When I joined the ebSOA TC back in March of this year, the only
ebSOA TC architectural specification document (dated August 2004) that
was present, was a high level abstract draft that you also contributed to.
You left this in its beginning stage, and I have not seen any further
contributions since. Coneveniently you reappeared as soon as the FERA-based
SOA submission was completed, and your intentions were questionable at
best.
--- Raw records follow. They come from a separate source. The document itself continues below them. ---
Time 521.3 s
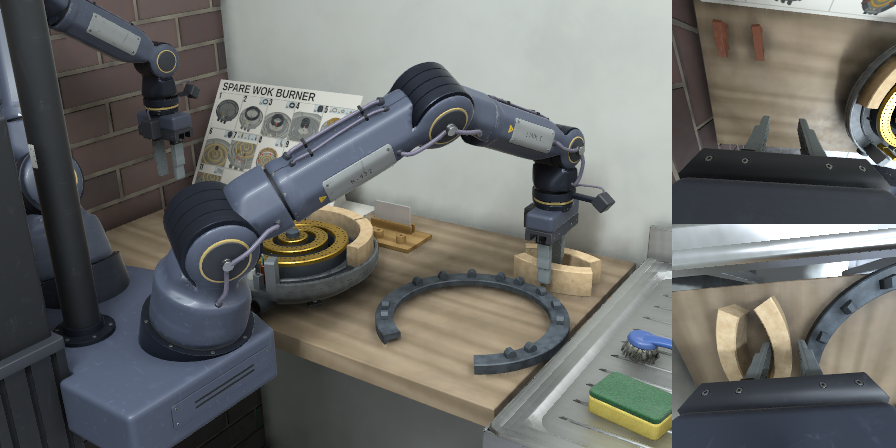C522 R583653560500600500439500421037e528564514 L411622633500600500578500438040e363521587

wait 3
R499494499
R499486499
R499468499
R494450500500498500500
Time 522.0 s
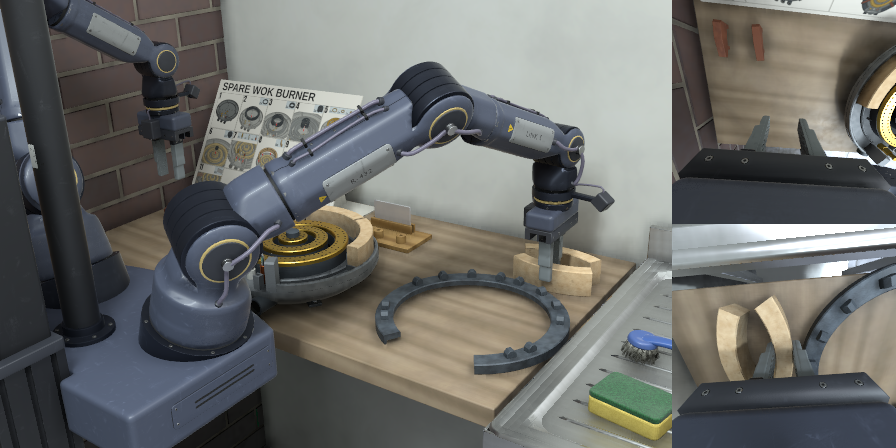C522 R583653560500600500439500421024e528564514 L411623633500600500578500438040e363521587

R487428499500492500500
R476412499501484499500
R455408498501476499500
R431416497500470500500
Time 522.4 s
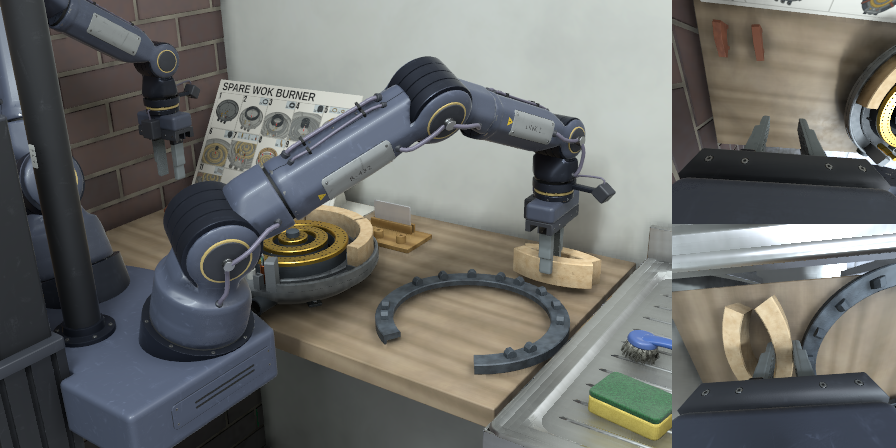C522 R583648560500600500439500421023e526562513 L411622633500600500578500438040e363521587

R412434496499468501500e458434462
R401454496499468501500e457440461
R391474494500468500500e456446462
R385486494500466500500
What I want to know, is wether you would like to help the process, or
hindered it like you have been doing thus
far.
The way I see this, is that I will not waste my time with
the chicken and egg scenario with endless
discussions about SOA, services, service orchestration, choreography, and many others. However, we
can further our discussions, as long as
constructive exchanges based on our clearly stated positions, and most importantly, the
respect for each others work are present.
Counter-productive arguements without
merit, which you have displayed, serve as a barrier to our communication.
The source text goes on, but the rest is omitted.